Received this news via email yesterday
May 17, 2020
To: Shareholders of Santa Fe Gold Corporation.
We are please to inform you that on May 14, 2021, Santa Fe Gold Corporation (the “Company”) filed a registration statement on Form 10 with the United States Securities and Exchange Commission (“SEC” or “Commission”) to reregister our common stock, a copy of which may be found at https://www.sec.gov/cgi-bin/browse-edgar?company=santa+fe+gold+corp&match=&CIK=&filenum=&State=&Country=&SIC=&owner=exclude&Find=Find+Companies&action=getcompany
. The approval will become automatically effective sixty (60) days from the initial filing date or July 13, 2021. However, the Commission may provide comments or have questions that we will need to address by filing an amendment(s).
Upon effectiveness of the Form 10, the Company becomes subject to the reporting requirements of the Securities Exchange Act of 1934, as amended (the “Exchange Act”) and is obligated to file annual reports on Form 10-K, quarterly reports on Form 10-Q and current reports on Form 8-K. Also, the effectiveness of the Company’s registration statement triggers the managements’ and shareholders’ (beneficially holding five percent (5%) or more of its shares of common stock) reporting requirements for Sections 13 and 16 of the Exchange Act. Even if a shareholder beneficially holding five percent or more of our outstanding shares of common stock has filed Forms 3, 4, and /or 5 in the past, they should refile their position forms on form 3 within 10 days following our effectiveness or no later than July 23, 2021
Standing alone, a Form 10 registration will not cause restricted securities to become unrestricted, however it (along with certain other facts), may affect whether a broker-dealer will be willing to accept Rule 144 as an exemption from registration, thus allowing a restrictive legend to be removed so that shares can be deposited in a brokerage account. Even though an effective Form 10 registration causes an issuer to become subject to the reporting requirements of the Exchange Act, a Form 10 registration statement does not make the Company publicly traded or result in assignment of a ticker symbol, it is only publicly reporting.

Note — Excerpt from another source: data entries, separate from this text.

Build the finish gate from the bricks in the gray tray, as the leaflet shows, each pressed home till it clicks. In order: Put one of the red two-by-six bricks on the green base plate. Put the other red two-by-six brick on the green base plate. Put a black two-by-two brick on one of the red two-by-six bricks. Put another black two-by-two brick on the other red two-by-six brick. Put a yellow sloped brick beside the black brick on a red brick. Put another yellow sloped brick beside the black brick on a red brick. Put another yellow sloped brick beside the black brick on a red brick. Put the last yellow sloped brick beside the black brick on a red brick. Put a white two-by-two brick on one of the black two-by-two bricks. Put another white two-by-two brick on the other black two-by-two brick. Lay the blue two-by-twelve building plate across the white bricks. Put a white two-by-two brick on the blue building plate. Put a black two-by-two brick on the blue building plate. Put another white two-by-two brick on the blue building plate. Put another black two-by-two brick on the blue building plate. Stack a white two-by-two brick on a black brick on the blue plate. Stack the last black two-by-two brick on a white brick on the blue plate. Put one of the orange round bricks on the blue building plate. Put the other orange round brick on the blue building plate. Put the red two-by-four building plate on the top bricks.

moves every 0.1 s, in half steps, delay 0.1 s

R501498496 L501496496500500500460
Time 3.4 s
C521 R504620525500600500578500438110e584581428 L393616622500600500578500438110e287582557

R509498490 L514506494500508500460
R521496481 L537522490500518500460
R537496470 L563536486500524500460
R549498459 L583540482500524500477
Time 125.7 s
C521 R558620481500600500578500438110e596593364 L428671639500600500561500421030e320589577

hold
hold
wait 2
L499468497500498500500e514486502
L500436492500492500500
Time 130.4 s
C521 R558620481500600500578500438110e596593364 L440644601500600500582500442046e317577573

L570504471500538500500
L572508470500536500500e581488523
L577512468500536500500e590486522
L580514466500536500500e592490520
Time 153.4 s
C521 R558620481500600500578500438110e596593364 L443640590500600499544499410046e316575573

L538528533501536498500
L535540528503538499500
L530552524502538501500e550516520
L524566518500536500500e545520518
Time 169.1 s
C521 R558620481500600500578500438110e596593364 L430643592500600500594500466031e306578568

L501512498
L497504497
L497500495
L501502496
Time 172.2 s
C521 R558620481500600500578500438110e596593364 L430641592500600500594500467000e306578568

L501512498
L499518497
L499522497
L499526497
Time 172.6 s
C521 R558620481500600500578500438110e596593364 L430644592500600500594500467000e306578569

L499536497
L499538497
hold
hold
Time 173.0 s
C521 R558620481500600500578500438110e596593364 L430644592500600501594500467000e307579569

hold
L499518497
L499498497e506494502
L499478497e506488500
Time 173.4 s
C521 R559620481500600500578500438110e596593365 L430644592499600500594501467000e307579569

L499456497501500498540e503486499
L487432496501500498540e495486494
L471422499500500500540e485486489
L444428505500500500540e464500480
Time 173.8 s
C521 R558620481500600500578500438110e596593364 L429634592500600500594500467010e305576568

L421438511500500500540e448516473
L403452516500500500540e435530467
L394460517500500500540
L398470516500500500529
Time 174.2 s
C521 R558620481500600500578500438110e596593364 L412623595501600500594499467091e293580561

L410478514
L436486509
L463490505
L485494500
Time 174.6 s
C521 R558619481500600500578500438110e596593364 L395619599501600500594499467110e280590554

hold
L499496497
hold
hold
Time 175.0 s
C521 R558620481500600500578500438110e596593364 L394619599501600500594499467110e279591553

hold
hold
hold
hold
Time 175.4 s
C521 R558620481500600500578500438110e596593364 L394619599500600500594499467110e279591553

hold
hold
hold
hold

To receive a ticker symbol or revive its old symbol and become publicly traded, the Company must go through FINRA’s process and meet its requirements for trading or quotation. This process is managed by a sponsoring market maker, who is itself, under the registration and regulatory supervision of FINRA. Rule 15(c)2-11 covers the requirements necessary for the initiation or resumption of electronic quotation of securities in the OTC markets. Under Rule 15(c)2-11, a market maker is responsible for preparing and submitting the information and documents required by Form 211, as well as being responsible for finding any applicable exemptions. As stated, FINRA assigns ticker symbols and the Company must meet FINRA requirements; these vary depending upon what exchange company will trade on. In our case, the Company intends to trade by quotation OTC. Recently, the SEC initiated changes that appear to result in OTC Markets performing additional compliance duties and policing more strict continued listing standards. It is not clear exactly how these changes will operate with OTC Markets, but they become effective on September 27, 2021. Currently the information on this process with OTC Markets is not available and management is keeping in contact with them for current updates and related requirements and procedure’s as they develop.